Assessoria – Sessenta estudantes da Escola José Busnardo, na Vila Fanny, em Curitiba, já estão colocando em prática a criatividade no novo Estúdio Engenhoka de artes e robótica. Inaugurado na última sexta-feira (21), o espaço será utilizado ao longo dos próximos meses nas atividades da terceira edição do projeto, realizado pelo Instituto Burburinho Cultural.
A inauguração reuniu professores, estudantes, familiares e representantes do Instituto Burburinho Cultural e marcou o início de uma formação gratuita com aproximadamente 40 horas de atividades em robótica educacional e diferentes linguagens artísticas. As oficinas serão realizadas até dezembro, na própria escola e no novo estúdio, equipado com impressoras 3D, tablets e materiais pedagógicos.
“A proposta do Engenhoka é aproximar os estudantes de uma educação fora do padrão tradicional, conectando áreas que muitas vezes são vistas de forma separada, como artes, matemática, ciência e tecnologia. A chegada do estúdio à escola democratiza o acesso a essas ferramentas e abre novas possibilidades para os alunos experimentarem e criarem suas próprias soluções. Queremos estimular o pertencimento, o pensamento crítico e a colaboração, mostrando que arte e ciência podem caminhar juntas na formação de estudantes mais criativos e preparados para transformar ideias em projetos”, afirma Priscila Seixas, CEO do Instituto Burburinho Cultural.
Da ideia à criação
Durante a formação, os estudantes serão estimulados a experimentar diferentes linguagens artísticas e conceitos de robótica para desenvolver projetos que aproximam criatividade, tecnologia e resolução de problemas.
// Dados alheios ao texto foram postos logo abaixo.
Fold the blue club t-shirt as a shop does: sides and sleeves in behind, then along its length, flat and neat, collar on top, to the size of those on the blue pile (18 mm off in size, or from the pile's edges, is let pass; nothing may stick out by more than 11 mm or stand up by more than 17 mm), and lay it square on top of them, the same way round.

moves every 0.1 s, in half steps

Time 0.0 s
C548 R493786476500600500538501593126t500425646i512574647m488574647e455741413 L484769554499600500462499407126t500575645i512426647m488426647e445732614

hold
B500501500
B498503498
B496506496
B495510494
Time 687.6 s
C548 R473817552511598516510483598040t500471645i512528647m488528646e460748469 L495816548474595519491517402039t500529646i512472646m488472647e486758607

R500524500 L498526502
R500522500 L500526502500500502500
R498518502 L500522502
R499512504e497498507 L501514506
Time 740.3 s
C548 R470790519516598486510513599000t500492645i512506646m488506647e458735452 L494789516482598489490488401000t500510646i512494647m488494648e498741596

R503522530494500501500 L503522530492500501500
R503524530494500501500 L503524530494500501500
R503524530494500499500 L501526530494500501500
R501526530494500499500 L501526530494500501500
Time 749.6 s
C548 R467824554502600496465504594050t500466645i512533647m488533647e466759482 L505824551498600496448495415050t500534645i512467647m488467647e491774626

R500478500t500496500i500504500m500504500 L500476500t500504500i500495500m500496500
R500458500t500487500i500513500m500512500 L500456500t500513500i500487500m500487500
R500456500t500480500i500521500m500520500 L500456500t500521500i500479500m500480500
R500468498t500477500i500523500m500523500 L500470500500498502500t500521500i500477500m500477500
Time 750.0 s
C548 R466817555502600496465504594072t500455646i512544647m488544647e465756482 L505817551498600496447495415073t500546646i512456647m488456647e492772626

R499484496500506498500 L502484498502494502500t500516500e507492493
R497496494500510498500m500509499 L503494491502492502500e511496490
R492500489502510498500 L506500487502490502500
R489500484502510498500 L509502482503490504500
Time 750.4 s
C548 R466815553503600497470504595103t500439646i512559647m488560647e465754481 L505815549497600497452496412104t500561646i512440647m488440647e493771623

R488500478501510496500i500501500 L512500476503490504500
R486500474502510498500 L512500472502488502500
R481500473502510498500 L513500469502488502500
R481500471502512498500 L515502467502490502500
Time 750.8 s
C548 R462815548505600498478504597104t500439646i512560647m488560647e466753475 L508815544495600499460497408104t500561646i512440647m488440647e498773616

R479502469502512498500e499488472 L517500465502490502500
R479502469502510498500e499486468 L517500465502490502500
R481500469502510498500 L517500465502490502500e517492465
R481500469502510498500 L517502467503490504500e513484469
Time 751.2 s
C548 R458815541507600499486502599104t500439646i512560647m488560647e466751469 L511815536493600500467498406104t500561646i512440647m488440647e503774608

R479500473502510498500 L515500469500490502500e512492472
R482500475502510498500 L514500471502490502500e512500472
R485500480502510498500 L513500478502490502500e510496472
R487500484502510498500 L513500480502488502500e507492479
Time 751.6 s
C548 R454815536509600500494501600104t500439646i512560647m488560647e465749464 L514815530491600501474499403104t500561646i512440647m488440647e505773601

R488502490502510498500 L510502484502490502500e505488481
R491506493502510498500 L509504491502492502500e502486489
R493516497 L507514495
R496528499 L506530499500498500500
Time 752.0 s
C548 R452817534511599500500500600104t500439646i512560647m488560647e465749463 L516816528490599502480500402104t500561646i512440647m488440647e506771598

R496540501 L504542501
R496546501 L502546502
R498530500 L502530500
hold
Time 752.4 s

Ao longo do semestre, serão desenvolvidos quatro projetos: uma peça produzida com impressão 3D, um robô, uma luminária criativa e, ao final, uma escultura interativa. Os trabalhos serão apresentados à comunidade escolar, e a equipe vencedora será premiada.
A proposta foi apresentada aos estudantes durante a inauguração do estúdio, quando também foi lançado o Fagulha, novo mascote do Engenhoka. Produzido em impressora 3D, o personagem representa a ideia que acende, inspira e pode transformar tudo ao redor. Os materiais que serão utilizados ao longo da formação foram desenvolvidos pela PiCode Education e organizados em boxes maker, pensados para acompanhar as diferentes etapas das atividades. Segundo Luiz Henrik Martins de Oliveira Payao, da PiCode Education, a proposta é colocar os estudantes em contato direto com o processo de criação. “Os boxes foram pensados para que os alunos possam experimentar, construir e acompanhar de forma prática cada etapa dos projetos”, explica.
Para o diretor da Escola José Busnardo, Francisco Diogo Ximenes, a chegada do estúdio representa uma oportunidade de aproximar a escola de uma forma de aprendizagem mais prática e criativa. “Esse estúdio maker é a escola que eu sempre sonhei. A melhor forma de se aprender é brincando. Nós fazemos nossos esforços, mas são os nossos alunos que vão colocar a mão na massa e fazer acontecer. Tenho certeza de que vamos continuar com esse projeto no ano que vem. Minha gratidão ao Instituto Burburinho Cultural por esse projeto maravilhoso”, afirma.
A vice-diretora Patrícia Fernandes também destacou a oportunidade de os estudantes terem contato com ferramentas e experiências que aproximam tecnologia e arte. “Receber esse projeto é de grande valia para a escola, porque une tecnologia e arte. Os estudantes devem aproveitar esses meses de prática do Engenhoka para criar grandes ideias e grandes projetos. Eles terão a oportunidade de utilizar todo esse aparato, inclusive a impressora 3D. Tenho certeza de que esse projeto pode ajudar os alunos a traçarem novos horizontes”, diz.